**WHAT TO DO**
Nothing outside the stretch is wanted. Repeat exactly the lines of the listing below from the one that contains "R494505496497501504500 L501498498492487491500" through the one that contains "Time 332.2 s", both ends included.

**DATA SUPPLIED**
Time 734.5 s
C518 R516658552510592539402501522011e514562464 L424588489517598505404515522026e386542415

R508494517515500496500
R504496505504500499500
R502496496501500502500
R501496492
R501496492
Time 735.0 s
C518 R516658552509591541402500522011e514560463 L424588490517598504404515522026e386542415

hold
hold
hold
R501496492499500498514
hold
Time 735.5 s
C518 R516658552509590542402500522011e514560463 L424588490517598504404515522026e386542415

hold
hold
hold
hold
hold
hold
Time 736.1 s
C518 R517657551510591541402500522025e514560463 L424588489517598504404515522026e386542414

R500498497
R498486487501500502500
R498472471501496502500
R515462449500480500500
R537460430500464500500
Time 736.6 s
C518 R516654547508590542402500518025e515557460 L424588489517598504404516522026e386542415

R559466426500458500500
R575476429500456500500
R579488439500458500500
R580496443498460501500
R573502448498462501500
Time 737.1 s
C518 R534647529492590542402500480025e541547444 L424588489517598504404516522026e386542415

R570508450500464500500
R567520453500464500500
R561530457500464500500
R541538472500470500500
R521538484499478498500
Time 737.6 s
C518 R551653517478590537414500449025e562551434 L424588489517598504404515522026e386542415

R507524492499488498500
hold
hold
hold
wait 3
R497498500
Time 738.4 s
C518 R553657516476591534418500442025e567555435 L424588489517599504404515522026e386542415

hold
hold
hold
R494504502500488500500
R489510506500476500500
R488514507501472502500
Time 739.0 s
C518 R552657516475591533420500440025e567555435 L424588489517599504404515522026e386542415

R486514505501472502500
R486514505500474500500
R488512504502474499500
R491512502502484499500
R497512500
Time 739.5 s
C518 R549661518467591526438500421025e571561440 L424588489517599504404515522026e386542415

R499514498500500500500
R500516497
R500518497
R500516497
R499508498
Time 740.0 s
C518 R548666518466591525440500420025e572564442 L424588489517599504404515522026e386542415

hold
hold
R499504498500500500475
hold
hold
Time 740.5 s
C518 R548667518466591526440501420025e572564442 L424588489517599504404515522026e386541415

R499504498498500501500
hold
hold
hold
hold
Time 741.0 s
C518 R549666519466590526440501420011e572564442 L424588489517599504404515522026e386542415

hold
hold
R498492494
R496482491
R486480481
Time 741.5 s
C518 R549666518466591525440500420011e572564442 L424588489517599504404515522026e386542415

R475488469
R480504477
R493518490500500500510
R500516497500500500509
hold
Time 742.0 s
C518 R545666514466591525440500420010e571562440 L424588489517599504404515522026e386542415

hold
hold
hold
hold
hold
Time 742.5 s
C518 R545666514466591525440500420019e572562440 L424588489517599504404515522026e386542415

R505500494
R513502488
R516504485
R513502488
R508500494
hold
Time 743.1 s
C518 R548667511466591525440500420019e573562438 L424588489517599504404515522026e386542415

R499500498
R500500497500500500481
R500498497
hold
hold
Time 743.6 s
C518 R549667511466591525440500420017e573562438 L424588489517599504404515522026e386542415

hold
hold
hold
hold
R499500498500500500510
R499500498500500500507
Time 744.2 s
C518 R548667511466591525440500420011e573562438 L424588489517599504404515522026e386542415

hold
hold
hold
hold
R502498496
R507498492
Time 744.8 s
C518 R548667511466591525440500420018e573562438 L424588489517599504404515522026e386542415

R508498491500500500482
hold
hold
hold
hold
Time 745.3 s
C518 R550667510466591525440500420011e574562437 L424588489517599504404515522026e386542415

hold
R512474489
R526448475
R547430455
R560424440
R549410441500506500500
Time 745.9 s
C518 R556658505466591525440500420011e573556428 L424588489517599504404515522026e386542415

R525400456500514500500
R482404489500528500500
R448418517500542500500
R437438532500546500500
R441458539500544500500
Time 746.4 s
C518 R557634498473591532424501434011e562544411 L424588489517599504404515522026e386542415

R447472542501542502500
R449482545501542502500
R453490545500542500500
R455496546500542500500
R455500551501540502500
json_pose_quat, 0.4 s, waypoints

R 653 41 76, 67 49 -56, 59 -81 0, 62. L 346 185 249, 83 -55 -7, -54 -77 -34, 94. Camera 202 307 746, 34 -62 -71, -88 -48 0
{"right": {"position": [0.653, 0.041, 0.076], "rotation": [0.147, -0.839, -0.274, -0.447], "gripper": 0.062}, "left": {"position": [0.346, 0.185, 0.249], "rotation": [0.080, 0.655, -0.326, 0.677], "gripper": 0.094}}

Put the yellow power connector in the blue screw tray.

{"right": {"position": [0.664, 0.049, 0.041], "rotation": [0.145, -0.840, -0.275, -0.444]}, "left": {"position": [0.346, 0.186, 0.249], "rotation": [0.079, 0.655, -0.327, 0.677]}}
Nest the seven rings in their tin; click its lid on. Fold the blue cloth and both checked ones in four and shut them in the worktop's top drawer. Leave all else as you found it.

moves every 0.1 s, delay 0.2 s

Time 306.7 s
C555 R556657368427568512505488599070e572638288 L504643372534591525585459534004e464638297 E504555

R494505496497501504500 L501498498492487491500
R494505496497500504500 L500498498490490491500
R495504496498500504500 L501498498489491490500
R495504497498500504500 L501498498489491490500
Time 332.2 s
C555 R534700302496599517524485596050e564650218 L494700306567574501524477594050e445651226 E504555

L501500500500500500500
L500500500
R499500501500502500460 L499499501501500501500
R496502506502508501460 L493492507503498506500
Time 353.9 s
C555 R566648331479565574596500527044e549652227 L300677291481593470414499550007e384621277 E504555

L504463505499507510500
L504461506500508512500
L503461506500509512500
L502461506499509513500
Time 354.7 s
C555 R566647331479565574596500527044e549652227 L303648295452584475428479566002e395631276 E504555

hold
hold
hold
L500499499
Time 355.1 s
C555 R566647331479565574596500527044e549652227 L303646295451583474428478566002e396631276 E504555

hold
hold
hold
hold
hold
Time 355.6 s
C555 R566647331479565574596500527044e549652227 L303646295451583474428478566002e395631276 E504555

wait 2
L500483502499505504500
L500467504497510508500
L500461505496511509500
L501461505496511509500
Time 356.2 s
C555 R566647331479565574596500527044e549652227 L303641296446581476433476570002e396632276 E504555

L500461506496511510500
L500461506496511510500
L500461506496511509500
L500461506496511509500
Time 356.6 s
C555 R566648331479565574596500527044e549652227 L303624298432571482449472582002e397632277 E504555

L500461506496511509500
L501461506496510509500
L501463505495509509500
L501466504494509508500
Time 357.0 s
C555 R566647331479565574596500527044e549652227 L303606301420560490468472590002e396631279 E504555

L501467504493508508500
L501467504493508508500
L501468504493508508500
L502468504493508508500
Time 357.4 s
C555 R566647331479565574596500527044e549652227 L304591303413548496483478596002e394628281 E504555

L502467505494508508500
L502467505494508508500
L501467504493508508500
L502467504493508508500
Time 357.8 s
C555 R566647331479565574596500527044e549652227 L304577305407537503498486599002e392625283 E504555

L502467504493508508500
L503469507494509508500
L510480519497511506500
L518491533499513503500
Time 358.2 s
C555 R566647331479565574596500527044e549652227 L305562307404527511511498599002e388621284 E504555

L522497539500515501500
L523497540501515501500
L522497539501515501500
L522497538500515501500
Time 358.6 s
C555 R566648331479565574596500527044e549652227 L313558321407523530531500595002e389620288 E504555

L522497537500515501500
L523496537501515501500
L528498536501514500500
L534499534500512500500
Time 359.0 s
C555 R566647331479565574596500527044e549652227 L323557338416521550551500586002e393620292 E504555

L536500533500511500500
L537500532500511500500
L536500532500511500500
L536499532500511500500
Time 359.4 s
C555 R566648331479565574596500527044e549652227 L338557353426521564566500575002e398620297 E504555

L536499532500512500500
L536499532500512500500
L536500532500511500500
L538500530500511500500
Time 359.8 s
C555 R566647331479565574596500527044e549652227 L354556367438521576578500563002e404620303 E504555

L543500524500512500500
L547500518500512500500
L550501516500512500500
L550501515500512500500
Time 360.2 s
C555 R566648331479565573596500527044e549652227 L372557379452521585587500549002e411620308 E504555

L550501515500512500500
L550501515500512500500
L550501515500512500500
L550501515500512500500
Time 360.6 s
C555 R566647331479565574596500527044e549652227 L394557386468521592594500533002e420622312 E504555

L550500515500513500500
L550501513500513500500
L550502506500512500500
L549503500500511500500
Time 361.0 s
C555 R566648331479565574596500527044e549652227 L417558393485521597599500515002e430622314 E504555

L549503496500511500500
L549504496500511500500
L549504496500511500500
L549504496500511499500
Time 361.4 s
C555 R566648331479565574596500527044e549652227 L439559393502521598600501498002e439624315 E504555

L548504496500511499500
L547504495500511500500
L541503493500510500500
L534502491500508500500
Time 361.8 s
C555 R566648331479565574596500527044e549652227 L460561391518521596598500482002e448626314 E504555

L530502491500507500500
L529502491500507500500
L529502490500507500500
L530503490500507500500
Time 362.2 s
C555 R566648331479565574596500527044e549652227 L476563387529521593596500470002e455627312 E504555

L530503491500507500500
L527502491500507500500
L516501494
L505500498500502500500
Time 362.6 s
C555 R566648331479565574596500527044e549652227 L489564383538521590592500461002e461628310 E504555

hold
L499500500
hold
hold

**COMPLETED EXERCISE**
R494505496497501504500 L501498498492487491500
R494505496497500504500 L500498498490490491500
R495504496498500504500 L501498498489491490500
R495504497498500504500 L501498498489491490500
Time 332.2 s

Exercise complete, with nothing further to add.